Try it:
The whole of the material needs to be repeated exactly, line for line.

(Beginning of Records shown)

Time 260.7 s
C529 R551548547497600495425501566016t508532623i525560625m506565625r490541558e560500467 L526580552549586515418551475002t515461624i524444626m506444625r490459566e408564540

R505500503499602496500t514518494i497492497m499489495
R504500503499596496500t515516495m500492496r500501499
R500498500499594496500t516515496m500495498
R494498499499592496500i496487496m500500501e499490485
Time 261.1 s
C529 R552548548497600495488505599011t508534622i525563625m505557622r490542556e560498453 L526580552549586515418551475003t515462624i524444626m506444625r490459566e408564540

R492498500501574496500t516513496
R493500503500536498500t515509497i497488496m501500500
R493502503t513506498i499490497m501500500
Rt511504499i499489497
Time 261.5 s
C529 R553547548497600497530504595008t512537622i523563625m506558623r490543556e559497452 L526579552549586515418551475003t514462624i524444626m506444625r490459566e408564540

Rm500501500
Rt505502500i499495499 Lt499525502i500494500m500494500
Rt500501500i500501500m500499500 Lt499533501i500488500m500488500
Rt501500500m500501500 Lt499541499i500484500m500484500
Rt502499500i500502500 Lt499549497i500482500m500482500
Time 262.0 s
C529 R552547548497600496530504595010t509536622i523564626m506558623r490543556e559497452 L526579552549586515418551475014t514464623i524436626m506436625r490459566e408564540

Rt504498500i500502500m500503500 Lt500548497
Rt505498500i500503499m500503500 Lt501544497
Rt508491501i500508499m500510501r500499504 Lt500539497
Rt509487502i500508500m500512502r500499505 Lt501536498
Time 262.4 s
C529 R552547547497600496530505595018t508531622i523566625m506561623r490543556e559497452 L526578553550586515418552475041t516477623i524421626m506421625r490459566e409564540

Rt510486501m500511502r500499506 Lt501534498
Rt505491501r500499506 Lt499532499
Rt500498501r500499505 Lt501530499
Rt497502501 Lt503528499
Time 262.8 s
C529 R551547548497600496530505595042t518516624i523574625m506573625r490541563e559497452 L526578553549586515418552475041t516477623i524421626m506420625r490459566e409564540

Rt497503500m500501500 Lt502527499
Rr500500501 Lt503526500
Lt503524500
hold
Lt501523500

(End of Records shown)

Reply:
Time 260.7 s
C529 R551548547497600495425501566016t508532623i525560625m506565625r490541558e560500467 L526580552549586515418551475002t515461624i524444626m506444625r490459566e408564540

R505500503499602496500t514518494i497492497m499489495
R504500503499596496500t515516495m500492496r500501499
R500498500499594496500t516515496m500495498
R494498499499592496500i496487496m500500501e499490485
Time 261.1 s
C529 R552548548497600495488505599011t508534622i525563625m505557622r490542556e560498453 L526580552549586515418551475003t515462624i524444626m506444625r490459566e408564540

R492498500501574496500t516513496
R493500503500536498500t515509497i497488496m501500500
R493502503t513506498i499490497m501500500
Rt511504499i499489497
Time 261.5 s
C529 R553547548497600497530504595008t512537622i523563625m506558623r490543556e559497452 L526579552549586515418551475003t514462624i524444626m506444625r490459566e408564540

Rm500501500
Rt505502500i499495499 Lt499525502i500494500m500494500
Rt500501500i500501500m500499500 Lt499533501i500488500m500488500
Rt501500500m500501500 Lt499541499i500484500m500484500
Rt502499500i500502500 Lt499549497i500482500m500482500
Time 262.0 s
C529 R552547548497600496530504595010t509536622i523564626m506558623r490543556e559497452 L526579552549586515418551475014t514464623i524436626m506436625r490459566e408564540

Rt504498500i500502500m500503500 Lt500548497
Rt505498500i500503499m500503500 Lt501544497
Rt508491501i500508499m500510501r500499504 Lt500539497
Rt509487502i500508500m500512502r500499505 Lt501536498
Time 262.4 s
C529 R552547547497600496530505595018t508531622i523566625m506561623r490543556e559497452 L526578553550586515418552475041t516477623i524421626m506421625r490459566e409564540

Rt510486501m500511502r500499506 Lt501534498
Rt505491501r500499506 Lt499532499
Rt500498501r500499505 Lt501530499
Rt497502501 Lt503528499
Time 262.8 s
C529 R551547548497600496530505595042t518516624i523574625m506573625r490541563e559497452 L526578553549586515418552475041t516477623i524421626m506420625r490459566e409564540

Rt497503500m500501500 Lt502527499
Rr500500501 Lt503526500
Lt503524500
hold
Lt501523500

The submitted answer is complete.